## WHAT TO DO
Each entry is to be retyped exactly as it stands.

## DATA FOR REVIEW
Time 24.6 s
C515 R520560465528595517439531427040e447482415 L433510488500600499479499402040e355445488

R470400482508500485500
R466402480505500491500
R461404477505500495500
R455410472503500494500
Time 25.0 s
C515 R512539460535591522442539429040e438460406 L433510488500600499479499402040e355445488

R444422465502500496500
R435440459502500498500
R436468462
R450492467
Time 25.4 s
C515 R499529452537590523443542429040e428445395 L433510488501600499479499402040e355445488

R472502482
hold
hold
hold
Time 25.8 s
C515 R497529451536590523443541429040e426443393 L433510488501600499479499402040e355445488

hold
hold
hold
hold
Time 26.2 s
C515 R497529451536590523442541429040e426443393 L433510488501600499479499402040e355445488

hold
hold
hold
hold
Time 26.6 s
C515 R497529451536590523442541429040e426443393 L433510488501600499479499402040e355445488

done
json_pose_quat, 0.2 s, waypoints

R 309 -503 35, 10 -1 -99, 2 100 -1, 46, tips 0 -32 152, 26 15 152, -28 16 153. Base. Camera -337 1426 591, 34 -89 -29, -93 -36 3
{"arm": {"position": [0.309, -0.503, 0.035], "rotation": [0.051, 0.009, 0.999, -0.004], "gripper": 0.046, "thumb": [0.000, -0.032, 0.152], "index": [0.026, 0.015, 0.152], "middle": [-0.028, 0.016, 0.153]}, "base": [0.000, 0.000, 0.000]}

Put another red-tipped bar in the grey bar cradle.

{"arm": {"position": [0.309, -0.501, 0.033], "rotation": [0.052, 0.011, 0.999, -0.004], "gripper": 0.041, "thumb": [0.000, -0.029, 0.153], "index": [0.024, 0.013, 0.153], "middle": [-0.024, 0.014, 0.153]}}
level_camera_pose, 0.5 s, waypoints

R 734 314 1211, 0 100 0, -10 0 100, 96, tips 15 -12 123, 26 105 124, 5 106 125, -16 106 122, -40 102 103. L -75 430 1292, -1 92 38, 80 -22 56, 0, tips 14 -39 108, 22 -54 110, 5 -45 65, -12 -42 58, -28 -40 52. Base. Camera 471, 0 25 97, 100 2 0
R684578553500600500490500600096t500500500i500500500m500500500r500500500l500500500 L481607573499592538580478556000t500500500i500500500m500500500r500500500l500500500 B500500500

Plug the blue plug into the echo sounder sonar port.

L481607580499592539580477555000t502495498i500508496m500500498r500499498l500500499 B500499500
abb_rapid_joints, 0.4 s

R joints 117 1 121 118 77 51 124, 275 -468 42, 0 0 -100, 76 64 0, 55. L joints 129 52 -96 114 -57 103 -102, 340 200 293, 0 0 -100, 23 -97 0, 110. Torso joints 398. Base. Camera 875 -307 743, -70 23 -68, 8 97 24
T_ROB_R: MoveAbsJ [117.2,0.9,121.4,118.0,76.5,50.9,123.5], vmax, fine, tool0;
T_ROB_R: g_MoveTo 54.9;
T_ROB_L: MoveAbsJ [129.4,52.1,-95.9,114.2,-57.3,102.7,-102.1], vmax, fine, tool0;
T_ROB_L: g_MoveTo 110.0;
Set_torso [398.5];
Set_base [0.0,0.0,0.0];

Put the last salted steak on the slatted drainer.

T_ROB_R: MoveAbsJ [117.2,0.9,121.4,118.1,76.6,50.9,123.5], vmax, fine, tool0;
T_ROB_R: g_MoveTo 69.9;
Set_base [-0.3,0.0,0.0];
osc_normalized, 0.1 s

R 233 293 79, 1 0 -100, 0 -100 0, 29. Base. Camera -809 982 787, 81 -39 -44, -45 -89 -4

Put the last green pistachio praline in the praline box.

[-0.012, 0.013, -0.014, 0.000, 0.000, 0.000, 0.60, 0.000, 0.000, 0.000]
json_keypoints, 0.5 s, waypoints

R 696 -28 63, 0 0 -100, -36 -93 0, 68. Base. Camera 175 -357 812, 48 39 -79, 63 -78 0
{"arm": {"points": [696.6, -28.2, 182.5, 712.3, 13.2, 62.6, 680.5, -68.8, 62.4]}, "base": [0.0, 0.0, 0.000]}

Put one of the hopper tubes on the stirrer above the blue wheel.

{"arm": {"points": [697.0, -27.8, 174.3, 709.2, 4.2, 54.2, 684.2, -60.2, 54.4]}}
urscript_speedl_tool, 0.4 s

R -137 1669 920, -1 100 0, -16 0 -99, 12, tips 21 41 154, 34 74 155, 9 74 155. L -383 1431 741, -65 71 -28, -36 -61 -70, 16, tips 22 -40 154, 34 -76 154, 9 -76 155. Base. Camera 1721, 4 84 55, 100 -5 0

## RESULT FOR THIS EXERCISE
Time 24.6 s
C515 R520560465528595517439531427040e447482415 L433510488500600499479499402040e355445488

R470400482508500485500
R466402480505500491500
R461404477505500495500
R455410472503500494500
Time 25.0 s
C515 R512539460535591522442539429040e438460406 L433510488500600499479499402040e355445488

R444422465502500496500
R435440459502500498500
R436468462
R450492467
Time 25.4 s
C515 R499529452537590523443542429040e428445395 L433510488501600499479499402040e355445488

R472502482
hold
hold
hold
Time 25.8 s
C515 R497529451536590523443541429040e426443393 L433510488501600499479499402040e355445488

hold
hold
hold
hold
Time 26.2 s
C515 R497529451536590523442541429040e426443393 L433510488501600499479499402040e355445488

hold
hold
hold
hold
Time 26.6 s
C515 R497529451536590523442541429040e426443393 L433510488501600499479499402040e355445488

done
json_pose_quat, 0.2 s, waypoints

R 309 -503 35, 10 -1 -99, 2 100 -1, 46, tips 0 -32 152, 26 15 152, -28 16 153. Base. Camera -337 1426 591, 34 -89 -29, -93 -36 3
{"arm": {"position": [0.309, -0.503, 0.035], "rotation": [0.051, 0.009, 0.999, -0.004], "gripper": 0.046, "thumb": [0.000, -0.032, 0.152], "index": [0.026, 0.015, 0.152], "middle": [-0.028, 0.016, 0.153]}, "base": [0.000, 0.000, 0.000]}

Put another red-tipped bar in the grey bar cradle.

{"arm": {"position": [0.309, -0.501, 0.033], "rotation": [0.052, 0.011, 0.999, -0.004], "gripper": 0.041, "thumb": [0.000, -0.029, 0.153], "index": [0.024, 0.013, 0.153], "middle": [-0.024, 0.014, 0.153]}}
level_camera_pose, 0.5 s, waypoints

R 734 314 1211, 0 100 0, -10 0 100, 96, tips 15 -12 123, 26 105 124, 5 106 125, -16 106 122, -40 102 103. L -75 430 1292, -1 92 38, 80 -22 56, 0, tips 14 -39 108, 22 -54 110, 5 -45 65, -12 -42 58, -28 -40 52. Base. Camera 471, 0 25 97, 100 2 0
R684578553500600500490500600096t500500500i500500500m500500500r500500500l500500500 L481607573499592538580478556000t500500500i500500500m500500500r500500500l500500500 B500500500

Plug the blue plug into the echo sounder sonar port.

L481607580499592539580477555000t502495498i500508496m500500498r500499498l500500499 B500499500
abb_rapid_joints, 0.4 s

R joints 117 1 121 118 77 51 124, 275 -468 42, 0 0 -100, 76 64 0, 55. L joints 129 52 -96 114 -57 103 -102, 340 200 293, 0 0 -100, 23 -97 0, 110. Torso joints 398. Base. Camera 875 -307 743, -70 23 -68, 8 97 24
T_ROB_R: MoveAbsJ [117.2,0.9,121.4,118.0,76.5,50.9,123.5], vmax, fine, tool0;
T_ROB_R: g_MoveTo 54.9;
T_ROB_L: MoveAbsJ [129.4,52.1,-95.9,114.2,-57.3,102.7,-102.1], vmax, fine, tool0;
T_ROB_L: g_MoveTo 110.0;
Set_torso [398.5];
Set_base [0.0,0.0,0.0];

Put the last salted steak on the slatted drainer.

T_ROB_R: MoveAbsJ [117.2,0.9,121.4,118.1,76.6,50.9,123.5], vmax, fine, tool0;
T_ROB_R: g_MoveTo 69.9;
Set_base [-0.3,0.0,0.0];
osc_normalized, 0.1 s

R 233 293 79, 1 0 -100, 0 -100 0, 29. Base. Camera -809 982 787, 81 -39 -44, -45 -89 -4

Put the last green pistachio praline in the praline box.

[-0.012, 0.013, -0.014, 0.000, 0.000, 0.000, 0.60, 0.000, 0.000, 0.000]
json_keypoints, 0.5 s, waypoints

R 696 -28 63, 0 0 -100, -36 -93 0, 68. Base. Camera 175 -357 812, 48 39 -79, 63 -78 0
{"arm": {"points": [696.6, -28.2, 182.5, 712.3, 13.2, 62.6, 680.5, -68.8, 62.4]}, "base": [0.0, 0.0, 0.000]}

Put one of the hopper tubes on the stirrer above the blue wheel.

{"arm": {"points": [697.0, -27.8, 174.3, 709.2, 4.2, 54.2, 684.2, -60.2, 54.4]}}
urscript_speedl_tool, 0.4 s

R -137 1669 920, -1 100 0, -16 0 -99, 12, tips 21 41 154, 34 74 155, 9 74 155. L -383 1431 741, -65 71 -28, -36 -61 -70, 16, tips 22 -40 154, 34 -76 154, 9 -76 155. Base. Camera 1721, 4 84 55, 100 -5 0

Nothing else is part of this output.